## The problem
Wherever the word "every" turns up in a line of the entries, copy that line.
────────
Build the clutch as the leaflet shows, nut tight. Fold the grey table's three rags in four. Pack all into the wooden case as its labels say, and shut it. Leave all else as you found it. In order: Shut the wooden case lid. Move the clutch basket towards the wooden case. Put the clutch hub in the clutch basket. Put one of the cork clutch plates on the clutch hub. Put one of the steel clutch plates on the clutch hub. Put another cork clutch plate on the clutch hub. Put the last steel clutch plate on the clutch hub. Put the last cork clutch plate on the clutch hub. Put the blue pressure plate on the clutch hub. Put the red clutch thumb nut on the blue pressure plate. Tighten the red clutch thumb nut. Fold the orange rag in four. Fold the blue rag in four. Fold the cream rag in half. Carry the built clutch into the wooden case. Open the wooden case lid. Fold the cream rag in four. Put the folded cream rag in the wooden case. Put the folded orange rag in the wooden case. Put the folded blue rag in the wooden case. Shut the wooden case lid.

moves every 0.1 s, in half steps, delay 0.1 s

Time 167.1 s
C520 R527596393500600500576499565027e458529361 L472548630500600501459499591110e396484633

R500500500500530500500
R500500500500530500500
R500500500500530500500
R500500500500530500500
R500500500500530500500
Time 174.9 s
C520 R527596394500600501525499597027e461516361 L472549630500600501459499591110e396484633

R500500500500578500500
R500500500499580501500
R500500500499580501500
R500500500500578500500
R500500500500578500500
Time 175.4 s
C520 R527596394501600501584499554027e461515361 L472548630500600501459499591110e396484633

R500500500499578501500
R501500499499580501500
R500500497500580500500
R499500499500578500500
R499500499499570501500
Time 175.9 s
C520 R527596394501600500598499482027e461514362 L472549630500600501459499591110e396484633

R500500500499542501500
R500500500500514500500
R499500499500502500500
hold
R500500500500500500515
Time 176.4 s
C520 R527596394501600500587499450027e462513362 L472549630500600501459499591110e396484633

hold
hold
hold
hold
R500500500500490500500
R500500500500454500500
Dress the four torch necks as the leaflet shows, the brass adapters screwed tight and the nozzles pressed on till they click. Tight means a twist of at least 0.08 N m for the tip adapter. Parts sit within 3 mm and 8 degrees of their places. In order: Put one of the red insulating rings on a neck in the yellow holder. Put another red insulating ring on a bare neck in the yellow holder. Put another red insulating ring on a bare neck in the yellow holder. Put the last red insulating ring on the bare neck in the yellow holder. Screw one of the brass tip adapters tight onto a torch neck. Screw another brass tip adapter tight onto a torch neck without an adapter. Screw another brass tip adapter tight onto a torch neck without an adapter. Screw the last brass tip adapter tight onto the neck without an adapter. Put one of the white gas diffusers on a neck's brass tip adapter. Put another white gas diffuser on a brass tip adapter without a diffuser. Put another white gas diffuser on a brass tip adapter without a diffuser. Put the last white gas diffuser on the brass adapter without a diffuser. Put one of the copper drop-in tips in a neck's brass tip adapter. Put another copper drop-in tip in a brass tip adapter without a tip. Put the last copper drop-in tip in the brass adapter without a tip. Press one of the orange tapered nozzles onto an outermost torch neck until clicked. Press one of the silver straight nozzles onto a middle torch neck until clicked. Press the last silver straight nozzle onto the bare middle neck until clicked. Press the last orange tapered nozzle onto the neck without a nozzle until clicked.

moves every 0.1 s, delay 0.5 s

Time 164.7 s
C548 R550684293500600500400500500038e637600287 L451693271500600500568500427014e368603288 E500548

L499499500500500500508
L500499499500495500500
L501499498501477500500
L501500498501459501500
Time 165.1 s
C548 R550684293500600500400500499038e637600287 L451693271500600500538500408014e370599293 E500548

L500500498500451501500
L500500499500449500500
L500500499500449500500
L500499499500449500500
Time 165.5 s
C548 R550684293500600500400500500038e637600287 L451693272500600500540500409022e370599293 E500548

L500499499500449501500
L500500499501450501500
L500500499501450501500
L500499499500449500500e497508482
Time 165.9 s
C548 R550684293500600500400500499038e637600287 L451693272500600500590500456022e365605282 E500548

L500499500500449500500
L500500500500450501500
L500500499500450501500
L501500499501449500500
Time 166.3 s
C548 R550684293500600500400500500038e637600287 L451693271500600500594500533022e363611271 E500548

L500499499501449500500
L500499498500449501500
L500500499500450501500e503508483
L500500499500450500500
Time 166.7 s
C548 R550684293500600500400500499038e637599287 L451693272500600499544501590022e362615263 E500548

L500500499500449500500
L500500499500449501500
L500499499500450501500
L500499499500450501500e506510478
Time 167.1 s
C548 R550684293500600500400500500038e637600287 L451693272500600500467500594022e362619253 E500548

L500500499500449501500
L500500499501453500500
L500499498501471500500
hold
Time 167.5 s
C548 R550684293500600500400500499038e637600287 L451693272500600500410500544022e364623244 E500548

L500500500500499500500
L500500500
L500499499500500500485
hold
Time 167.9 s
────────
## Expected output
moves every 0.1 s, in half steps, delay 0.1 s
moves every 0.1 s, delay 0.5 s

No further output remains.